Overall, the trial researchers enrolled 15,076 subjects with preexisting atherosclerotic cardiovascular disease, defined as having any of the following: a prior heart attack; prior coronary revascularization procedure; confirmed 75% narrowing of one or more major coronary arteries; or history of chronic ischemic heart disease, coronary artery disease or other atherosclerotic cardiovascular disease. The median age of these subjects was 68 years, and 69% of them were men.
Using a web-based patient portal, the researchers randomly assigned subjects to take either 81-mg (low-dose) or 325-mg (regular-dose) aspirin daily. Subjects purchased their assigned aspirin dose over the counter. The researchers conducted all trial visits virtually or by telephone and ascertained patient outcomes remotely.
Overall, after a median of 26 months of trial follow-up, the researchers did not find significant differences between subjects in the two aspirin-dose groups with respect to the trial’s primary effectiveness endpoint (defined as the risk of death from any cause, hospitalization for heart attack or hospitalization for stroke) and primary safety endpoint (defined as hospitalization for major bleeding with an associated blood-product transfusion). Specifically, the primary effectiveness outcome occurred in 7.3% of low-dose aspirin subjects and 7.5% of regular-dose aspirin subjects. Similarly, the primary safety outcome occurred in 0.6% of subjects in each group.
A key weakness of this trial is that 42% of subjects assigned to the regular-dose aspirin group switched to low-dose aspirin shortly after randomization. These subjects likely switched because they or their doctors preferred the lower dose, given that about 85% of them had been taking low-dose aspirin before enrolling in the trial. In contrast, only 7% of subjects in the low-dose aspirin group switched to regular-dose aspirin after randomization. This imbalanced switching pattern is problematic because it could have led to underestimation of the true benefits and risks of the regular-dose aspirin.
Notwithstanding the limitations of the ADAPTABLE trial, its effectiveness finding is consistent with that from a frequently cited 2002 meta-analysis of evidence combined from multiple earlier randomized trials that was conducted by the Antithrombotic Trialists’ Collaboration. That meta-analysis found that daily low-dose (75-150 mg) aspirin was as effective as higher aspirin doses for long-term treatment for patients at high risk of serious cardiovascular events (nonfatal heart attack, nonfatal stroke or cardiovascular death).[4]
What You Can Do
If you and your doctor determine that you need to take aspirin daily for secondary prevention of cardiovascular disease, discuss this article with him or her to decide on the optimal aspirin dose for you.

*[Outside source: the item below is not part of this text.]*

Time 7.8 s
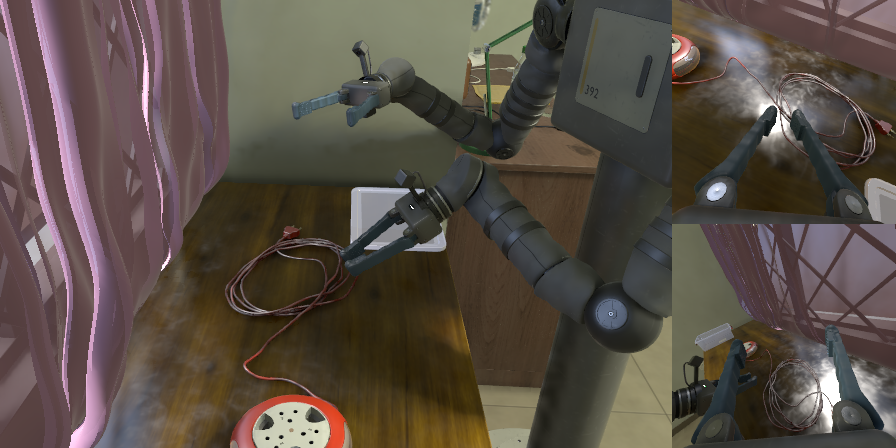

Do not initiate routine aspirin use without consulting your doctor first, especially if you are already taking a blood thinner, because such use can increase your risk of bleeding and hospitalization compared with taking either drug alone. Likewise, do not discontinue routine aspirin use without medical supervision.
References
[1] Daily low-dose aspirin should not be used to prevent a first heart attack or stroke. Worst Pills, Best Pills News. July 2020. https://www.worstpills.org/newsletters/view/1344. Accessed September 7, 2021.
[2] Parker WAE, Storey RF. Aspirin dosing for atherosclerotic cardiovascular disease: should we be more ADAPTABLE? Cardiovasc Res. 2021;117(10):e123-e125.
[3] Jones WS, Mulder H, Wruck LM, et al. Comparative effectiveness of aspirin dosing in cardiovascular disease. N Engl J Med. 2021;384(21):1981-1990.
[4] Antithrombotic Trialists’ Collaboration. Collaborative meta-analysis of randomised trials of antiplatelet therapy for prevention of death, myocardial infarction, and stroke in high risk patients. BMJ. 2002;324(7329):71-86.